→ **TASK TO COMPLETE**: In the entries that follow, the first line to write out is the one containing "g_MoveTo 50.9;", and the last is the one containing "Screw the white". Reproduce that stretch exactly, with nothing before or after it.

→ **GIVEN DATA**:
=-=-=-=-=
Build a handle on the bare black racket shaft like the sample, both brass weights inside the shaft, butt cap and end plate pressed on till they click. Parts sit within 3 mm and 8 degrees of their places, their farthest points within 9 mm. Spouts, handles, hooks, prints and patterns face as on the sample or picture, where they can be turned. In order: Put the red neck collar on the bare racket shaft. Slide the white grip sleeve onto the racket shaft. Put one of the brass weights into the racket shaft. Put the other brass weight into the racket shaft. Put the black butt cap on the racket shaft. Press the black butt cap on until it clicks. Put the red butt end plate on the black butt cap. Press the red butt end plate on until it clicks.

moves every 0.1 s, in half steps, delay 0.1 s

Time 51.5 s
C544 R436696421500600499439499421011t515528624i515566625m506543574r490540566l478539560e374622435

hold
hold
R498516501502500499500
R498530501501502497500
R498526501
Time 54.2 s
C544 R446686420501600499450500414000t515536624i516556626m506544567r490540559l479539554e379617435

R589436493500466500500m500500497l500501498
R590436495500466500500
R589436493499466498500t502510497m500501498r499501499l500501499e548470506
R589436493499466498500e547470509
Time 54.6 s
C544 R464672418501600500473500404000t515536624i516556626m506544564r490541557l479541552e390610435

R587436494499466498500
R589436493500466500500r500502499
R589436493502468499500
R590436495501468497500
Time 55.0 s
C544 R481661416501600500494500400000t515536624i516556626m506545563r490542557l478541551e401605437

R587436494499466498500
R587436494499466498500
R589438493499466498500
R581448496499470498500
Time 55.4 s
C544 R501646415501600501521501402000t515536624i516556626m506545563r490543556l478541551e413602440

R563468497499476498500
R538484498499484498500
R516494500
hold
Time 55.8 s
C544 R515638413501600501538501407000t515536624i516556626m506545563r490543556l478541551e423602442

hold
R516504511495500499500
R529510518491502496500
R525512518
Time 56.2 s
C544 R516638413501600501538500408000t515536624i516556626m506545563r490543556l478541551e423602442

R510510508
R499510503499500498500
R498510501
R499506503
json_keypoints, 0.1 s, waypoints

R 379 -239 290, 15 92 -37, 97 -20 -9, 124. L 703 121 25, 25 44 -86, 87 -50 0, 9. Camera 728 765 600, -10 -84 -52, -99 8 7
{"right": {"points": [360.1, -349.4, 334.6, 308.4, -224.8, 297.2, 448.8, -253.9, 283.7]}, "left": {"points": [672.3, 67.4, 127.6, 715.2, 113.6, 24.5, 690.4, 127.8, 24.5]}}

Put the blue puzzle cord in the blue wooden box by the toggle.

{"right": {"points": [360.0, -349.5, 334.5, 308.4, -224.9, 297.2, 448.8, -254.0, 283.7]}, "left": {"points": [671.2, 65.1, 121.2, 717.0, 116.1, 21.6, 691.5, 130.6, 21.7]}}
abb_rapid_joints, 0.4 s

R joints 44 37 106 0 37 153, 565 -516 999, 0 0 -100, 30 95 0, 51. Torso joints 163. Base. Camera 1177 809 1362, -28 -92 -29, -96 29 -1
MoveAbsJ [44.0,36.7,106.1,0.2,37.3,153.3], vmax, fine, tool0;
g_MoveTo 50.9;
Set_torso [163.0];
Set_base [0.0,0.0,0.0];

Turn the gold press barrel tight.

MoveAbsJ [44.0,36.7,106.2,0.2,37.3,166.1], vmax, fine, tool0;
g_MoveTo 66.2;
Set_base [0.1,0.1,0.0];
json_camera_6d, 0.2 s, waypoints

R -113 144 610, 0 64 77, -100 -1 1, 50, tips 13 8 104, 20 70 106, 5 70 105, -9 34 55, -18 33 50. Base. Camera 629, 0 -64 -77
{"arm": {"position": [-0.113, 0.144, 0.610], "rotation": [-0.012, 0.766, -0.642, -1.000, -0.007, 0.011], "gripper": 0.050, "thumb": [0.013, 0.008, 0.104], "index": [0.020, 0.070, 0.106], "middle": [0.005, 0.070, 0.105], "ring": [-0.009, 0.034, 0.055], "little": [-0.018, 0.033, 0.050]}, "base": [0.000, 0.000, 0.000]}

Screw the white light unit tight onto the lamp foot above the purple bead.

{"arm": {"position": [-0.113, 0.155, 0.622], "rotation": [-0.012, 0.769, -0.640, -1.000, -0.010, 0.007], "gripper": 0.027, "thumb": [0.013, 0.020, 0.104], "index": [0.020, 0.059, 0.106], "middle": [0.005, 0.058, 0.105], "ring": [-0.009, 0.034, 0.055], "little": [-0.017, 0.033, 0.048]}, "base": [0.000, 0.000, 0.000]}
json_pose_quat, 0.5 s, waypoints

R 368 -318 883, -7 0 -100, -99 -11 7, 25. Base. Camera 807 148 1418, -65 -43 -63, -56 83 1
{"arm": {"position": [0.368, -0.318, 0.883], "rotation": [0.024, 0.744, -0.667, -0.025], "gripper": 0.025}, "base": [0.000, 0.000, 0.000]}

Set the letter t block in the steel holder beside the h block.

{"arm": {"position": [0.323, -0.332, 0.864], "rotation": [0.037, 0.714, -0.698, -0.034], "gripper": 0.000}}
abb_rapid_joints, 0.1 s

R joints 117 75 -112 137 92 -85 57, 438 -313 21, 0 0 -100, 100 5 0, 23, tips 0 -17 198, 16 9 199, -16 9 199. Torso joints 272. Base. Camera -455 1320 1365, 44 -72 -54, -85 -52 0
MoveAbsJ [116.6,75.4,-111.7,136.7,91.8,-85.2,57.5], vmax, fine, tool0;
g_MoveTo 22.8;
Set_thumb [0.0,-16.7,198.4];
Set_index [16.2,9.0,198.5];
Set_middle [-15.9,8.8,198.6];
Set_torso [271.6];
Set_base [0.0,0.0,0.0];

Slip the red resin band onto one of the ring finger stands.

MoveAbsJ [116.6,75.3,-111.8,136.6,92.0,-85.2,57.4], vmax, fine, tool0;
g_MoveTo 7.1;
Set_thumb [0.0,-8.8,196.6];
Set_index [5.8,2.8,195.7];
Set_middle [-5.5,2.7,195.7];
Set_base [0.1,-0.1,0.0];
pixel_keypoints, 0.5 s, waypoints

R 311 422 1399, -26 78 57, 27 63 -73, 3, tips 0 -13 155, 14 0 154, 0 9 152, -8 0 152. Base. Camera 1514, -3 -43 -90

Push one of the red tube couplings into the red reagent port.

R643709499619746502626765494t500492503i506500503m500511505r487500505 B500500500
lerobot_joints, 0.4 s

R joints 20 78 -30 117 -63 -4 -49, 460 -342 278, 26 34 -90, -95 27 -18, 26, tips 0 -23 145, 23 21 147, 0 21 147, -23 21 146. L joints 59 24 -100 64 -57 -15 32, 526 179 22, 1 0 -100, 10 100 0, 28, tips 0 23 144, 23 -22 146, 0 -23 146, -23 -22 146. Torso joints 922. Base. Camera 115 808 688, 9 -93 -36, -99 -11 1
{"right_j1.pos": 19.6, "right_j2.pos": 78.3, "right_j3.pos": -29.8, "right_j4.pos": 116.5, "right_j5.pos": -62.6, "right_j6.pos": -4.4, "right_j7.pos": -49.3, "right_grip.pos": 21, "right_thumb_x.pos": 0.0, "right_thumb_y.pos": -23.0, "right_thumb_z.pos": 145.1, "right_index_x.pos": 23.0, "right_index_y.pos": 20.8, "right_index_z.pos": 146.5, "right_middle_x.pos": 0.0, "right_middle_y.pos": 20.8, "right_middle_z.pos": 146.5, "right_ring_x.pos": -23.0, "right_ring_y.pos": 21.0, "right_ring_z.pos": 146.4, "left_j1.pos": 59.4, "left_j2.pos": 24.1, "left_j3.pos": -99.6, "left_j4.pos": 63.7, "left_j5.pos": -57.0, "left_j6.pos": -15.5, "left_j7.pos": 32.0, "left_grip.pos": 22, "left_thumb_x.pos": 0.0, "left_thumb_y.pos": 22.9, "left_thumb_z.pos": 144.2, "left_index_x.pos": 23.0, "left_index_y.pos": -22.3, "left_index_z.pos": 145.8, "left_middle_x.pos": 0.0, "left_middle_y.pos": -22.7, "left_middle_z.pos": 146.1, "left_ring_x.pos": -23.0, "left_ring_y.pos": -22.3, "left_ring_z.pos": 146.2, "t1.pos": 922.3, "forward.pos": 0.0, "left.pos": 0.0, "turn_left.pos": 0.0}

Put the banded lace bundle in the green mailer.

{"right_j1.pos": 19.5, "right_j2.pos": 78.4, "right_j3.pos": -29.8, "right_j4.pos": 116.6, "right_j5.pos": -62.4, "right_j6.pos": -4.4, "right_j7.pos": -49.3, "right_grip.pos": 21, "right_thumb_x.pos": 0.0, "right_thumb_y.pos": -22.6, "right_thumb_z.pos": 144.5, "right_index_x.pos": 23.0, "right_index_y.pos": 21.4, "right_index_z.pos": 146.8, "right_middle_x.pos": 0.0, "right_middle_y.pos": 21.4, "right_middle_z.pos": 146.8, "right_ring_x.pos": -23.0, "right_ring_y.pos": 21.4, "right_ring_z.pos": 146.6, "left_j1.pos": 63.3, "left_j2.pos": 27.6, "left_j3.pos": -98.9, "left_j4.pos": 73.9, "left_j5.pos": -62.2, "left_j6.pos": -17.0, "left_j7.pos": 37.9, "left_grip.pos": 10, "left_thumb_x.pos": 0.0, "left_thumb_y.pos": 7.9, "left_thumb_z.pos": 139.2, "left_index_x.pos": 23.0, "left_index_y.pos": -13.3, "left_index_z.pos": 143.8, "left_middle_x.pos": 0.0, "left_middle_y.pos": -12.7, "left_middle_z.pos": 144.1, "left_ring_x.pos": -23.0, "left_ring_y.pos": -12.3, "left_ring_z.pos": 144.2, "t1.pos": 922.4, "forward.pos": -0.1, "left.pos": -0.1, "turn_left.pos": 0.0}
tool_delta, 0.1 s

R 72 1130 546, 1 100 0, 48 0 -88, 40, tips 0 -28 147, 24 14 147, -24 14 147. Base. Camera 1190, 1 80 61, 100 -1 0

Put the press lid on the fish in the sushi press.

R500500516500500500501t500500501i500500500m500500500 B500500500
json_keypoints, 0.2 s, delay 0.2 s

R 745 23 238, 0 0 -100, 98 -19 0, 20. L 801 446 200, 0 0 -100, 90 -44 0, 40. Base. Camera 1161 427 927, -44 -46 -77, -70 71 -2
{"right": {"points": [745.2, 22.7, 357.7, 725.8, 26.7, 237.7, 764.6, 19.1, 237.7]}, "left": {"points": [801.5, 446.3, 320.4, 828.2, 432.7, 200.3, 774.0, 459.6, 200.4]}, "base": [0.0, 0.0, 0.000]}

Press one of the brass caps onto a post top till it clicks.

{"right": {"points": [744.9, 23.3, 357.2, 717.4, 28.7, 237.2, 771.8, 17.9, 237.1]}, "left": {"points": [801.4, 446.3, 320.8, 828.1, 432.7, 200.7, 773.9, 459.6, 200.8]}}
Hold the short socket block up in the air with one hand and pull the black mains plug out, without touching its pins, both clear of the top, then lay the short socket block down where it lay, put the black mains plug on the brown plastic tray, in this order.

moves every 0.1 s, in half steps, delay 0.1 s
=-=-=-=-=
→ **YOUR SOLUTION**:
g_MoveTo 50.9;
Set_torso [163.0];
Set_base [0.0,0.0,0.0];

Turn the gold press barrel tight.

MoveAbsJ [44.0,36.7,106.2,0.2,37.3,166.1], vmax, fine, tool0;
g_MoveTo 66.2;
Set_base [0.1,0.1,0.0];
json_camera_6d, 0.2 s, waypoints

R -113 144 610, 0 64 77, -100 -1 1, 50, tips 13 8 104, 20 70 106, 5 70 105, -9 34 55, -18 33 50. Base. Camera 629, 0 -64 -77
{"arm": {"position": [-0.113, 0.144, 0.610], "rotation": [-0.012, 0.766, -0.642, -1.000, -0.007, 0.011], "gripper": 0.050, "thumb": [0.013, 0.008, 0.104], "index": [0.020, 0.070, 0.106], "middle": [0.005, 0.070, 0.105], "ring": [-0.009, 0.034, 0.055], "little": [-0.018, 0.033, 0.050]}, "base": [0.000, 0.000, 0.000]}

Screw the white light unit tight onto the lamp foot above the purple bead.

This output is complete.